Mais, comme je l’ai déjà dit d’en d’autres billets, mon job n’est pas que JE trouve la bonne solution, mais que la meilleure solution soit adoptée par le client. Il faut donc parfois du temps, pour que chacun s’approprie les choses.

Même si je suis attentif à ce sujet, il m’arrive de me faire coincer.

Cela m’est arrivé il y a quelque temps :

J’étais chez un client pour qui je travaillais. La confiance était en place, et l’équipe, avec qui je travaillais, était montée en compétence : on pouvait aller assez vite.

Mais, lors d’une réunion, d’autres personnes étaient là. Je n’ai pas fait assez attention, et j’ai avancé comme si…

Et bien ça a été une catastrophe : les « nouveaux » ne connaissaient pas du tout le sujet, et tout a basculé : je me suis retrouvé challengé, sur des choses complètement fondamentales par rapport au e-commerce… Et une fois qu’on est dans cette situation, c’est très très délicat de reprendre les choses en main.

Le risque, c’est que le client perde confiance… Et la confiance, c’est un élément complètement fondamental de mon métier.

Ne vous méprenez pas : je parle bien des sujets purement e-commerce !

Mes clients ont pleins de choses à m’apprendre sur leurs métiers, leur entreprise. On est donc sur un échange ! Et c’est bien la posture qui me semble la plus intéressante, a contrario des « donneurs de leçons » qui font croire qu’ils savent tout…

Share on FacebookShare on Google+Tweet about this on TwitterShare on LinkedIn

6 commentaires

  1. Hello,

    La « confiance », un élément qui semble être de plus en plus rare. Pourtant la confiance est juste vitale dans ce type de projet.

    Je pense qu’il y a aussi tellement d’abus, pour le client c’est de plus en plus difficile… et pourtant sans ça… difficile de faire les choses bien.

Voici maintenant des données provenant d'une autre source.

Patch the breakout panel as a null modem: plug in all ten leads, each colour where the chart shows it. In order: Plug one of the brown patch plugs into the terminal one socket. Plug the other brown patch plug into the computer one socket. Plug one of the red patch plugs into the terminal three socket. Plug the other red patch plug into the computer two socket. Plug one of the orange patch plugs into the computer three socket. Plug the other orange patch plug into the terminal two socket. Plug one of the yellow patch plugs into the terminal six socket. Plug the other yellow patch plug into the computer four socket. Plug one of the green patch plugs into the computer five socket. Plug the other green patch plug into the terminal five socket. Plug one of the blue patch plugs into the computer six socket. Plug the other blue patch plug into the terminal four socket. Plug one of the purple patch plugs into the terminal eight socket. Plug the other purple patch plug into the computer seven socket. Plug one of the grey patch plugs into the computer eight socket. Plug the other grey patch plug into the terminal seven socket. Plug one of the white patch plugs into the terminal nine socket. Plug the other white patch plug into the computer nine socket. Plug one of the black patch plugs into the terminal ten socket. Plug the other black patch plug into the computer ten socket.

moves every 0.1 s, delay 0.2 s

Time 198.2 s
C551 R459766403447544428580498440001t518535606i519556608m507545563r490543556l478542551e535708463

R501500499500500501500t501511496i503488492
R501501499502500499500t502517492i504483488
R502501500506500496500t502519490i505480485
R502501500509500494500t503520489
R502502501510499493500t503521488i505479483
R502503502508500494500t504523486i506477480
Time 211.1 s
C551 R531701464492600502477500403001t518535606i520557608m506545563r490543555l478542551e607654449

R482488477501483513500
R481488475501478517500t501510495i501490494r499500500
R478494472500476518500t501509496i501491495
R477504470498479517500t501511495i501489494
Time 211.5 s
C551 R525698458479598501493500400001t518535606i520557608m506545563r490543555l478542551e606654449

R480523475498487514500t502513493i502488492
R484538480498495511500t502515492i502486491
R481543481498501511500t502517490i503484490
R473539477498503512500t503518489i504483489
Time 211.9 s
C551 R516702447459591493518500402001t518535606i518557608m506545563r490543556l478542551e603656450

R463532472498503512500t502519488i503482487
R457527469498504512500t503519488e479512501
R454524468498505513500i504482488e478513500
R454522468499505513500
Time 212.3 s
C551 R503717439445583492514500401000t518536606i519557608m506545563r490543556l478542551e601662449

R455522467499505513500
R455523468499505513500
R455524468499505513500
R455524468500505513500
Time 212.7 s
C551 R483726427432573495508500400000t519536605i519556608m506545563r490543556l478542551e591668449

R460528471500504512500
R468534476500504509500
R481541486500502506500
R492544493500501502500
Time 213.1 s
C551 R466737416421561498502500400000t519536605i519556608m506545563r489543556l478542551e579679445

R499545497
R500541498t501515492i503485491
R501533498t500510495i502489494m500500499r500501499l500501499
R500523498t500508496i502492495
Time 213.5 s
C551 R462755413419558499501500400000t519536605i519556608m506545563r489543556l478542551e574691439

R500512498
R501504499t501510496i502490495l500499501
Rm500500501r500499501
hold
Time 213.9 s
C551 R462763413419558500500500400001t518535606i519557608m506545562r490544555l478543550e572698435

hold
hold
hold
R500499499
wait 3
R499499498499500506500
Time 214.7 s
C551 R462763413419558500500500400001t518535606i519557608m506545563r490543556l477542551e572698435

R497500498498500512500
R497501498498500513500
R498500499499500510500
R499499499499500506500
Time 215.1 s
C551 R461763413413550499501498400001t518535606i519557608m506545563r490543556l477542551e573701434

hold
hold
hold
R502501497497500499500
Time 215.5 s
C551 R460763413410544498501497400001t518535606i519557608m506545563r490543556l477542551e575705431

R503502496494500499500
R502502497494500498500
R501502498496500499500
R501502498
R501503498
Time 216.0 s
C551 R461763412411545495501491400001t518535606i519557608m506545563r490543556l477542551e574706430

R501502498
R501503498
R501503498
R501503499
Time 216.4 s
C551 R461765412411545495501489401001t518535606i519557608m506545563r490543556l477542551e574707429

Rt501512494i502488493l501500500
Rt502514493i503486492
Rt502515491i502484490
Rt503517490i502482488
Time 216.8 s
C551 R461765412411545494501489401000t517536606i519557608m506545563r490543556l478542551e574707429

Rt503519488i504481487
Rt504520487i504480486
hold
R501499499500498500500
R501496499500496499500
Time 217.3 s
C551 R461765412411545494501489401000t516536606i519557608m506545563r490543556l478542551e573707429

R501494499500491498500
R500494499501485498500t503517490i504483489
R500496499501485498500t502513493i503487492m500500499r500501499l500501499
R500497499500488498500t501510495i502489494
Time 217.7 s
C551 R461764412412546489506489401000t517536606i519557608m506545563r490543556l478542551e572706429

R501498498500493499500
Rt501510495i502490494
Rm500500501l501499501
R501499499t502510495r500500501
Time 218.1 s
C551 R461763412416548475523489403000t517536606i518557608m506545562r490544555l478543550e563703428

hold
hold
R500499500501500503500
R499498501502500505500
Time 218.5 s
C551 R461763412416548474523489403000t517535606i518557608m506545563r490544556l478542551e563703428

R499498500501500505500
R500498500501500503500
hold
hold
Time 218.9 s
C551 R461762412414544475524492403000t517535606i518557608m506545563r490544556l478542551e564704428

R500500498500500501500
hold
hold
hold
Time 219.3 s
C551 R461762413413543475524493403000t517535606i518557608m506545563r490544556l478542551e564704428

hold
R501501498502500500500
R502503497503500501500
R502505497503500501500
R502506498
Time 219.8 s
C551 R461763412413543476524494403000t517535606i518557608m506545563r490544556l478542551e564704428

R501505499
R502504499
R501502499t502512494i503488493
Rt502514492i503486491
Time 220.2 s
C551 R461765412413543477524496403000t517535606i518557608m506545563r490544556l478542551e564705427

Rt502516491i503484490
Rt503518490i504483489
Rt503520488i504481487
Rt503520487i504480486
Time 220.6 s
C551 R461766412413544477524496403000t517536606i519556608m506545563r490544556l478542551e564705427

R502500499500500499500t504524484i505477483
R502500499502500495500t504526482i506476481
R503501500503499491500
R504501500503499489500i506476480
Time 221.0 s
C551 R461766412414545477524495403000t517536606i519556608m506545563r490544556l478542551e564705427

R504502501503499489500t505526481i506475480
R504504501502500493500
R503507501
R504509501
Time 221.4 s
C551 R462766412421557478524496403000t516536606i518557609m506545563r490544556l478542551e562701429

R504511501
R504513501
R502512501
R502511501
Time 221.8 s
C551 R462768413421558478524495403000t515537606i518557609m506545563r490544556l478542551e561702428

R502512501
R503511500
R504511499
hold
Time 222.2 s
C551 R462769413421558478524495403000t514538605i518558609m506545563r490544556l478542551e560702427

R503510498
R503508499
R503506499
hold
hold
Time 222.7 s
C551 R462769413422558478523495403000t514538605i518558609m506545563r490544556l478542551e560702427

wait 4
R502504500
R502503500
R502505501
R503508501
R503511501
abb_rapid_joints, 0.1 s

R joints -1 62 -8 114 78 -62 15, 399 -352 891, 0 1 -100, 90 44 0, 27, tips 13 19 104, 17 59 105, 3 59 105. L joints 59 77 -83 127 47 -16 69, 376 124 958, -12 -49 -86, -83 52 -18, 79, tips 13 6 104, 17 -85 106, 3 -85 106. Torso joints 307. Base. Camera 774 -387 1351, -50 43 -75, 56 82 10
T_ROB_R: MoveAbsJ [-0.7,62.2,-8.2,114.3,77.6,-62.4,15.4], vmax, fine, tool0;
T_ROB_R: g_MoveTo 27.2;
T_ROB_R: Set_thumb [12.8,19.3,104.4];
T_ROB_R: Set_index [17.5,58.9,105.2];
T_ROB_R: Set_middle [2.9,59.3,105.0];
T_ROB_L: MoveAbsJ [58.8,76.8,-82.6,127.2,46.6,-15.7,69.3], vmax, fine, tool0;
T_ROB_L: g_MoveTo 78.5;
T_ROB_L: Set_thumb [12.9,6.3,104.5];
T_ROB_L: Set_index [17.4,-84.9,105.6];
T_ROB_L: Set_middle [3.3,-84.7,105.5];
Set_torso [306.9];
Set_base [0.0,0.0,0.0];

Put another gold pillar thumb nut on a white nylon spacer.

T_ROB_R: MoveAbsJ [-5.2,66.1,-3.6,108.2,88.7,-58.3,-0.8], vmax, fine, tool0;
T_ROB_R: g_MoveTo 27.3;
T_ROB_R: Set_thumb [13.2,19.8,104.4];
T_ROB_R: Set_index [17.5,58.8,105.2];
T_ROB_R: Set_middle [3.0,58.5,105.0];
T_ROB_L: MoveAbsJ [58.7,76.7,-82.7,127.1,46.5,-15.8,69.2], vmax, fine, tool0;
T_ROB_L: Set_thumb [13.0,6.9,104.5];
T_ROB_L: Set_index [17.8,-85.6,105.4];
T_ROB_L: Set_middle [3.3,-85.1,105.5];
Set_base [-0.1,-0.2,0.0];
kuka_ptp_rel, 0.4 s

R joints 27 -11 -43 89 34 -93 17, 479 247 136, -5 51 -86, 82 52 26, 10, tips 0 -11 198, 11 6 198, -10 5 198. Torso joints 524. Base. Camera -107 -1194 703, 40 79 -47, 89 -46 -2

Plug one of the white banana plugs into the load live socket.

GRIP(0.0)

    Il est vrai que la partie technique / approche est très importante, mais quand la confiance n’est plus là… même l’expert se trouve dans une impasse.

    Bonne suite 😉

  2. Bonjour François,
    Moi aussi j’ai connu ce genre de mésaventure, ca contribue à notre savoir faire, après … sur le moment c’est un peu … comment dire, un moment de solitude 🙂

    Au dela du moment peu agréable – bravo de le mentionner sur ton blog – il faut aussi ajouter que la passion, voire des intérets peu avouables ont pu attirer des inimitiées.

    Je m’explique, le eCommerce avant c’était un truc pour ceux qui savait pas quoi faire, pas très sérieux, les vrais pro eux travaillaient sur des projets SAP, du solide quoi!
    Et puis le eCommerce c’est vite imposé comme le secteur où la croissance était à 2 chiffres, pas juste une illusion, du coup c’est devenu « stratégique » tellement stratégique que souvent c’est visible en direct par la DG, et la les mêmes qui faisaient du sérieux, se sont mis à devenir expert eCommerce, notamment en lisant « 01 Informatique » (revue sympa au demeurant mais pas franchement un cook book), alors parfois lors de meeting tu vois débarquer un gars « stratégie Groupe pour les activités en ligne » … aie aie … et evidemment pas question de lui rentrer dans le lard en pleine séance de stratégie avec tous les membres d’une enseigne du dit groupe … et c’est souvent par des types qui ont une culture de rutabaga mais se sont nommé expert eCommerce que tu te retrouves à expliquer des trucs d’un niveau tellement bas que c’est humiliant pour les autres. Le pb c’est que le type, plein d’aplomb, bombe le torse et tu ne peux le flinguer en séance …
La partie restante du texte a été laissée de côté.